Boy, did he leave me feeling low. How in the world was I ever going to fill the needs of a man like Chris? Somehow or other, I knew he was setting the standard from which I'd judge all my future suitors.
"Chris, this intelligent, charming, witty, gorgeous woman, can't she have even one little flaw?"
"Why should she have flaws?"
"Take our mother, for instance, you think she is all of those things, except, perhaps, brilliant."
"Momma's not stupid!" he defended vehemently. "She's just grown up in the wrong kind of
environment! She was put down as a child, and made to feel inferior because she was a girl."

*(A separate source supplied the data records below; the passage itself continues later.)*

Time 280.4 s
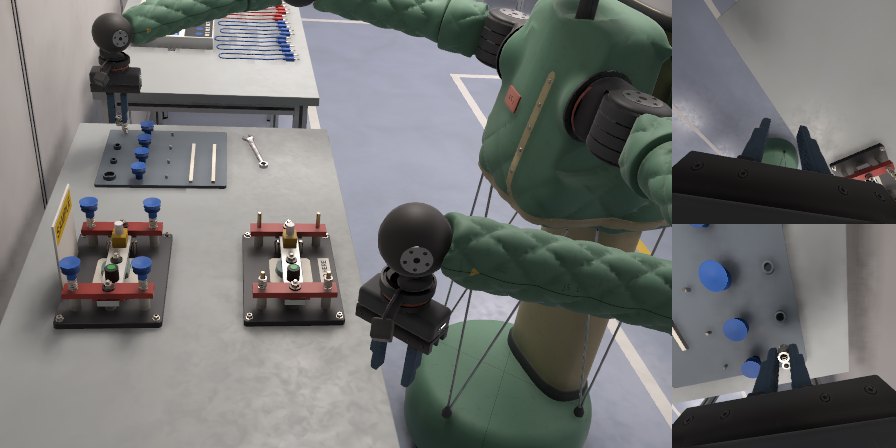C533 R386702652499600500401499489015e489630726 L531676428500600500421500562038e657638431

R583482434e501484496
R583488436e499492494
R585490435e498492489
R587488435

As for me, after I'd been a prima ballerina for a number of years and was ready to marry and settle down, I didn't know what kind of man I wanted if he didn't measure up to Chris, or my father. I wanted him handsome, I knew that, for I wanted beautiful children. And I wanted him brilliant, or I might not respect him. Before I accepted his diamond
engagement ring, I'd sit him down to play games, and if I won time and again, I'd smile, shake my head, and tell him to take his ring back to the store.
And as we made our plans for the future, our pots of philodendron drooped limp; our ivy leaves turned yellow before they died. We bustled about, giving our plants tender loving care, talking to them, pleading with them, asking them to please stop looking sick, and perk up and straighten up their necks. After all, they were getting the healthiest of all sunlight--that eastern morning light.
In a few more weeks Cory and Carrie stopped pleading to go outside. No longer did Carrie beat her small fists against the oak door, and Cory stopped trying to kick it down with his ineffectual small feet, wearing only soft sneakers that didn't keep his small toes from bruising.
They now docilely accepted what before they'd denied--the attic "garden" was the only "outside" available to them. And in time, pitiful as it was, they soon forgot there was a world other than the one we were locked up in.
Chris and I had dragged several old mattresses close to the eastern windows, so we could open the windows wide and sunbathe in the beneficial rays that didn't have to pass through dirty window glass first. Children needed sunlight in order to grow. All we had to do was look at our dying plants, and register what the attic air was doing to our greenery.
Unabashedly, we stripped off all our clothes and sun-bathed in the short time the sun visited our windows. We saw each other's differences, and thought little about them, and frankly told Momma what we did, so we, too, wouldn't die from lack of sunlight. She glanced from Chris to me and weakly smiled. "It's all right, but don't let your grandmother know. She wouldn't approve, as you well know."
I know now that she looked at Chris, and then at me for signs to indicate our innocence, or our awakening sexuality. And what she saw must have given her some assurance we were still only children, though she should have known better.
The twins loved to be naked and play as babies. They laughed and giggled when they used terms such as "do-do" and "twiddle-dee" and, enjoyed looking at the places where do-do came from, and wondered why Cory's twiddle-dee maker was so different from Carrie's.
"Why, Chris?" asked Carrie, pointing at what he had, and Cory had, and she and I didn't have.
I went right on reading Wuthering Heights and tried to ignore such silly talk.